James Gunn Dune, The Suicide Squad James Gunn - Cinematographe.it

Il regista James Gunn è tornato sui social media per parlare di altro oltre al cinema

James Gunn è noto per essere un fiero oppositore della politica di Donald Trump. Questa cosa però, lo ricorderete, gli è costata cara e gli ha fatto perdere (salvo poi riconquistarlo), il posto di regista di Guardiani della Galassia Vol.3. La Disney infatti, si dissociò dal regista perché alcuni oppositori del cineasta (facenti parte invece dell’entourage di Trump), trovarono in rete dei tweet vecchi per i quali – peraltro, il regista si era già scusato in passato.

Oltretutto – e grazie al cielo – essendo quei messaggi stata scritti molti anni prima di essere stato assunto alla Casa di Topolino, alla fine gli insider della Disney hanno deciso di reintegrare James Gunn e le cose si sono risolte per il meglio.
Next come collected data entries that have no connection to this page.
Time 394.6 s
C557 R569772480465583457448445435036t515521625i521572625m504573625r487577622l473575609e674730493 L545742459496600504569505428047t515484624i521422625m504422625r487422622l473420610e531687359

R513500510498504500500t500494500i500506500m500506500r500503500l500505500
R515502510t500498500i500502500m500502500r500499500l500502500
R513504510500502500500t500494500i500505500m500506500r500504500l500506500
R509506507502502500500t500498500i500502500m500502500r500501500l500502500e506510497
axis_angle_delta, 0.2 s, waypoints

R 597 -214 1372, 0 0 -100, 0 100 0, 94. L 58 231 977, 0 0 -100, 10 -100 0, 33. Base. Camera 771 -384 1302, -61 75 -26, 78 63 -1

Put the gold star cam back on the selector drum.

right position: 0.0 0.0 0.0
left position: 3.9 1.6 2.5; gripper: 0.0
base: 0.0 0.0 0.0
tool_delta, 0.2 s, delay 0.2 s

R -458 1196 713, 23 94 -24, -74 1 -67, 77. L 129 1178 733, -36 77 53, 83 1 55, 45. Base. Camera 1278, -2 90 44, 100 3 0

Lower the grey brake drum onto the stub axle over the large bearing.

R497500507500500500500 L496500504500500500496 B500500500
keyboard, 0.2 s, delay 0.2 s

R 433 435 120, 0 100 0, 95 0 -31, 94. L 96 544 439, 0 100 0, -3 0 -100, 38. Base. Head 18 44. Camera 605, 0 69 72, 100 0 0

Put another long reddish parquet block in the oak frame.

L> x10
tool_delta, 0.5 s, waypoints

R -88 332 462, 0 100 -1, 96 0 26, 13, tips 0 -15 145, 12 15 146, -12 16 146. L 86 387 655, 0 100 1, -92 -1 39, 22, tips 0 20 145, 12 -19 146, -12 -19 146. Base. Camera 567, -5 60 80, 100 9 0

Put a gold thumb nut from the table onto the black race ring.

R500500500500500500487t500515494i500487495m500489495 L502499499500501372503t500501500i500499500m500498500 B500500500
Oggi il regista è tornato a parlare un po’ di politica con toni sarcastici e la cosa, come sempre, gli è riuscita molto bene. Date un po’ uno sguardo a questo post:

James Gunn ha infatti scritto sui suoi canali social:

Ecco cosa le elezioni hanno fatto ai miei capelli!

Beh, infatti gli sono diventati bianchi! Scherzi a parte, gli donano, non trovate? Il regista tornerà a dirigere il terzo capitolo di Guardiani della Galassia e non molto tempo fa ha spiegato ai suoi follower che ha terminato la scrittura della sceneggiatura del cinecomic. Ecco intanto, per rinfrescarci la memoria, la trama del capitolo precedente, Vol.2:

Guardiani della Galassia Vol. 2 della Marvel continua le avventure della squadra e attraversa le zone più esterne del cosmo. I Guardiani devono lottare per mantenere la loro famiglia unita e svelare alcuni misteri come chi è il vero padre di Peter Quill. Vecchi nemici diventano nuovi alleati e alcuni dei personaggi preferiti dai fan verranno in aiuto dei nostri eroi.